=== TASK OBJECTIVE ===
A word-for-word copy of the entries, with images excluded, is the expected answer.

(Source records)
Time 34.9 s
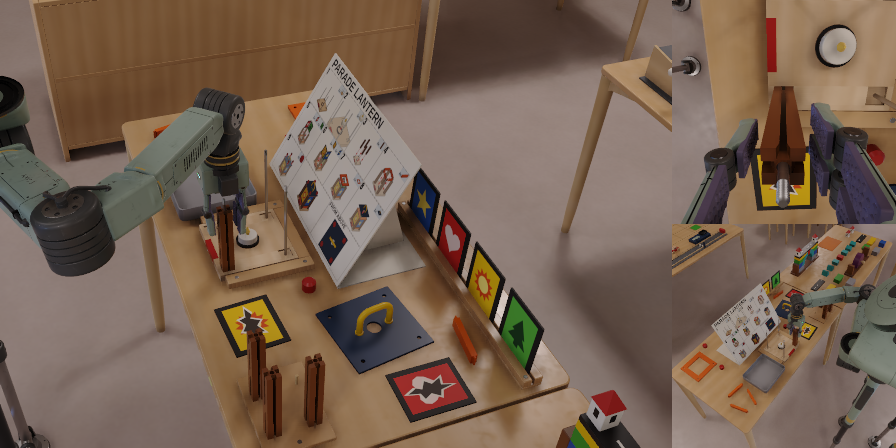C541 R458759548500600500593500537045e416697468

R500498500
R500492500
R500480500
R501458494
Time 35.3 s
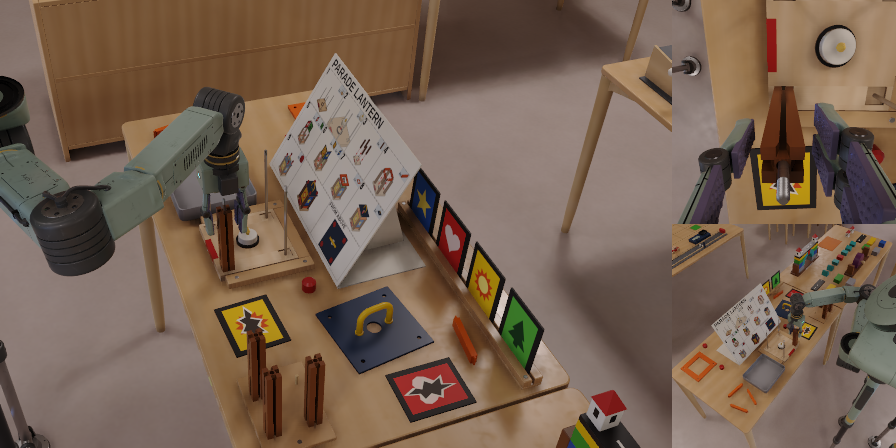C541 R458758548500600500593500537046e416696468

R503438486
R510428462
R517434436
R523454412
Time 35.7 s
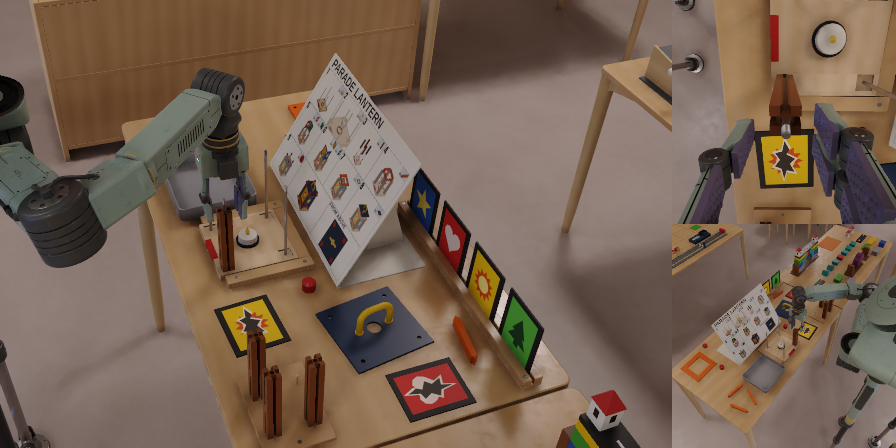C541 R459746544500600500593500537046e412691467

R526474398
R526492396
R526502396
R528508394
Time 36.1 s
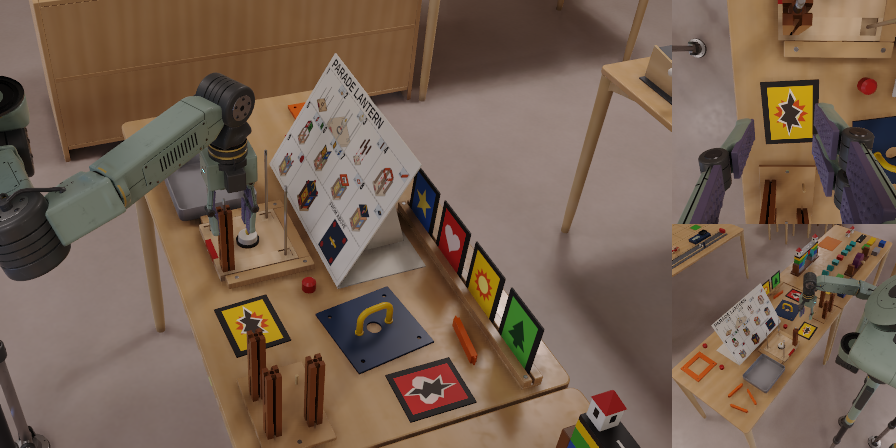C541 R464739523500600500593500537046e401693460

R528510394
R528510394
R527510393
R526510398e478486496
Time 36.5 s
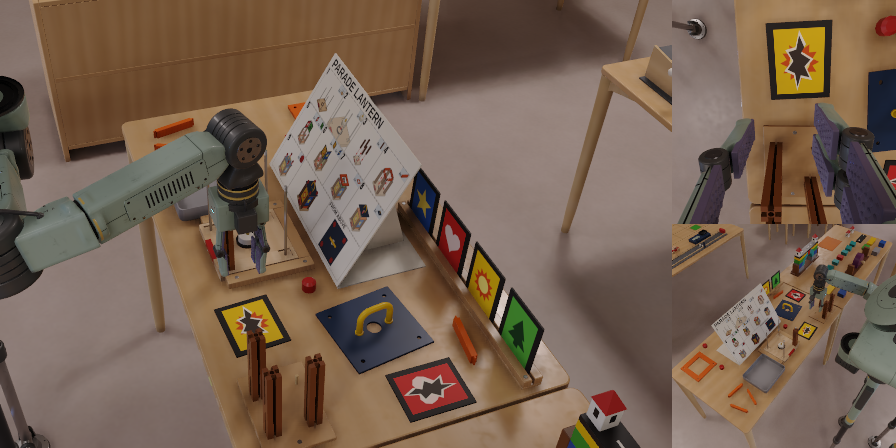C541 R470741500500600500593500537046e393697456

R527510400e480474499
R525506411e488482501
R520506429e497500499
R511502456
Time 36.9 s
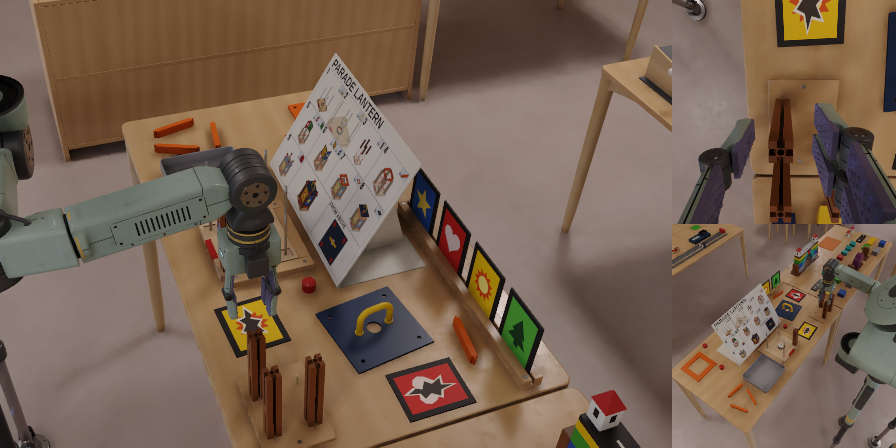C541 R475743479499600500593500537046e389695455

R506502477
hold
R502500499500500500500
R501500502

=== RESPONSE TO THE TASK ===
Time 34.9 s
C541 R458759548500600500593500537045e416697468

R500498500
R500492500
R500480500
R501458494
Time 35.3 s
C541 R458758548500600500593500537046e416696468

R503438486
R510428462
R517434436
R523454412
Time 35.7 s
C541 R459746544500600500593500537046e412691467

R526474398
R526492396
R526502396
R528508394
Time 36.1 s
C541 R464739523500600500593500537046e401693460

R528510394
R528510394
R527510393
R526510398e478486496
Time 36.5 s
C541 R470741500500600500593500537046e393697456

R527510400e480474499
R525506411e488482501
R520506429e497500499
R511502456
Time 36.9 s
C541 R475743479499600500593500537046e389695455

R506502477
hold
R502500499500500500500
R501500502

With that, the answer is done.